I'm not saying having a great relationship, I just wish my sister did a once a year school picture send or phone call at Christmas just to keep some relationship so we don't have a 3-4 time annual "who's going" dramatics around every funeral, wedding, baby shower, retirement party, graduation and family reunion.
My kids have a distant relationship with her in part because her kids and my kids are too young to have a "why is your grandpa not my grandpa -oh wait, he is, my mom told me he was evil" chat.
There was no abuse, neglect, alcohol, drugs, nothing, no money withheld, no cheating, just a divorce with typical hard feelings.
So just another point of view from someone witnessing the fallout on people that really don't deserve it.
Good luck in whatever decision you make!


You're conflating two issues. Just because you cut off someone doesn't mean you can't attend the same events. I cut off my dad because of abuse yet we've been to a couple of the same weddings. If I come into contact with him, I will be civil but I will not engage with him.
Anonymous
Anonymous wrote:
As someone struggling with maintaining my relationship with my sister who cut off our father (same idea as OP: divorce, sister took my moms side and can't move on 25 years later), while having a relationship with my father including as a wonderful grandparent to my boys, please consider the mass "spread", if you will, of such a decision on every family event including weddings and funerals on the entire family that will result.
I'm not saying having a great relationship, I just wish my sister did a once a year school picture send or phone call at Christmas just to keep some relationship so we don't have a 3-4 time annual "who's going" dramatics around every funeral, wedding, baby shower, retirement party, graduation and family reunion.
My kids have a distant relationship with her in part because her kids and my kids are too young to have a "why is your grandpa not my grandpa -oh wait, he is, my mom told me he was evil" chat.
There was no abuse, neglect, alcohol, drugs, nothing, no money withheld, no cheating, just a divorce with typical hard feelings.
So just another point of view from someone witnessing the fallout on people that really don't deserve it.
Good luck in whatever decision you make!


You're conflating two issues. Just because you cut off someone doesn't mean you can't attend the same events. I cut off my dad because of abuse yet we've been to a couple of the same weddings. If I come into contact with him, I will be civil but I will not engage with him.
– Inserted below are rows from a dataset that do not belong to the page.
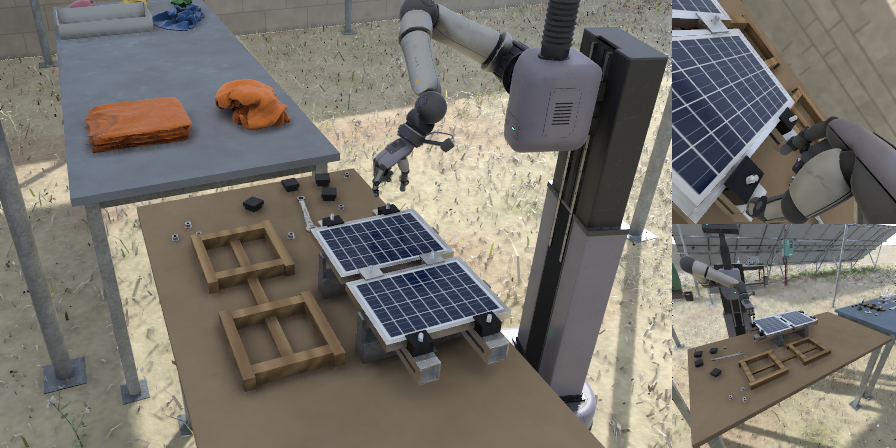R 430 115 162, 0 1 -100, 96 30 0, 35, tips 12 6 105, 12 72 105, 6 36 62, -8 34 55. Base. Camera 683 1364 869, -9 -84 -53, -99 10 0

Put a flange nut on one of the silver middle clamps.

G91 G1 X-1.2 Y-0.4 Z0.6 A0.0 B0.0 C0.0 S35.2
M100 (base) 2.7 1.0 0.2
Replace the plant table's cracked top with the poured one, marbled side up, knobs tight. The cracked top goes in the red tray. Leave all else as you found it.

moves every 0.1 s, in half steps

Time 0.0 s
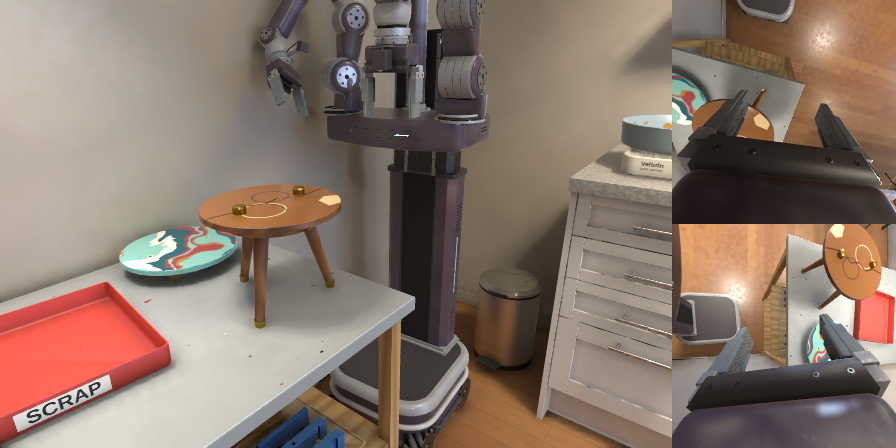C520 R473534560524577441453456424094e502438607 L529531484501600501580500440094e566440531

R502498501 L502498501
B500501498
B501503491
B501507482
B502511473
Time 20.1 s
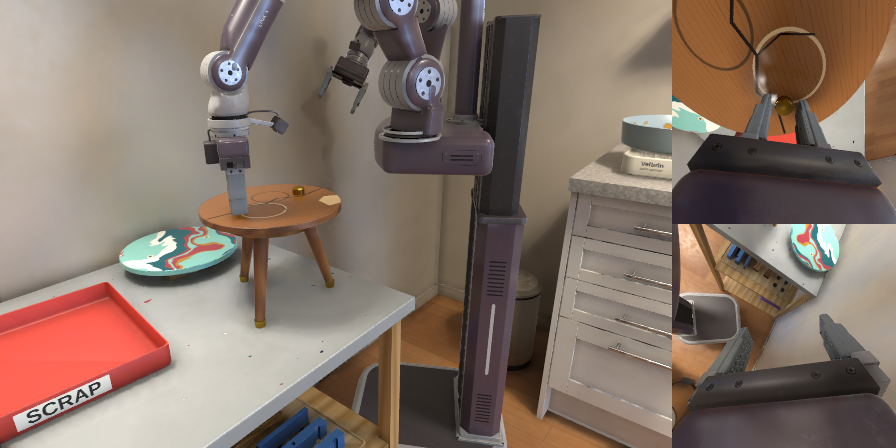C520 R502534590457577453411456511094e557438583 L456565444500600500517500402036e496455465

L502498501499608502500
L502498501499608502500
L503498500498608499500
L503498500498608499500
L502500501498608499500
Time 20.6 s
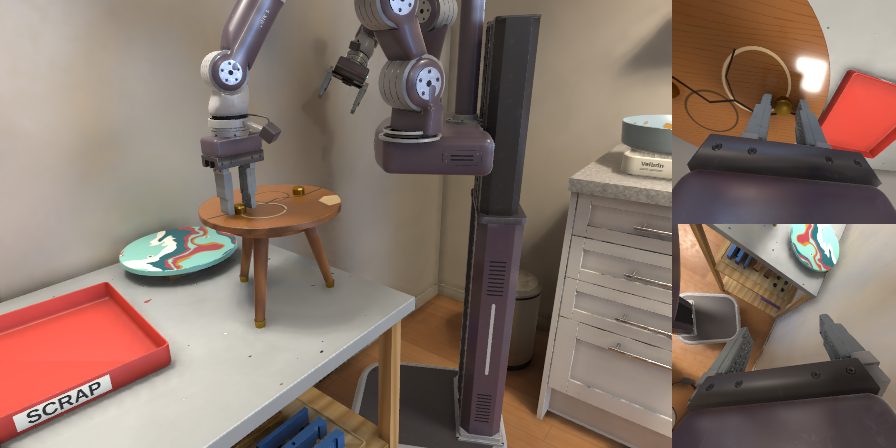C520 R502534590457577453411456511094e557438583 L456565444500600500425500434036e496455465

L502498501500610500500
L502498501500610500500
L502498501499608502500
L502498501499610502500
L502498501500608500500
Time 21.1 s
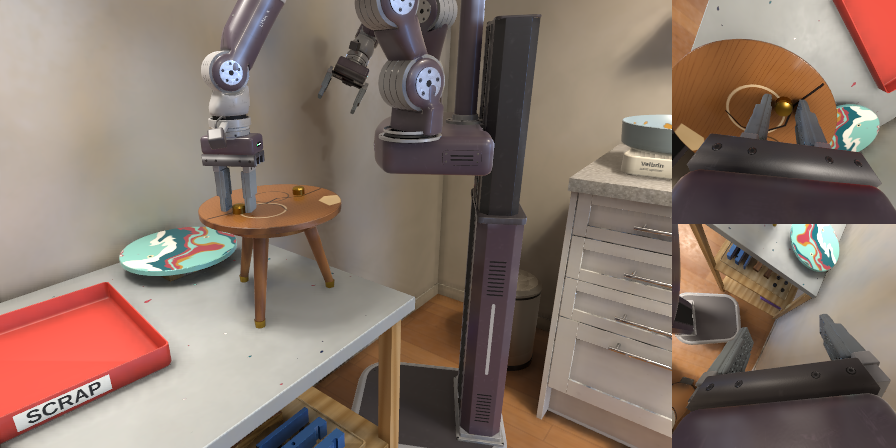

I'm glad that you are able to do this. That would be wonderful. My sister will not and in the past when she has, it has made such a scene since not everyone knew and tried to sit them at the same table, the young grandkids were confused to find out they had the same grandfather (my sisters son heard them call my father Grandpa, someone else told him "that's your Grandpa too) and asked a ton of questions that were awkward to discuss in the middle of a wedding and not appropriate, and one of my aunts was so upset by the whole situation that she tried to talk to my sister about it and got an earful about how poisonous my father is, and began to cry.

Just my experience in this nightmare! Glad to know it is not like that for everyone.
Anonymous
I told my daughter the truth: that although her grandmother has done some nice things at times, she does a great deal of harm to many people. It's my job to protect my child from harm, so we don't have the grandmother in our lives.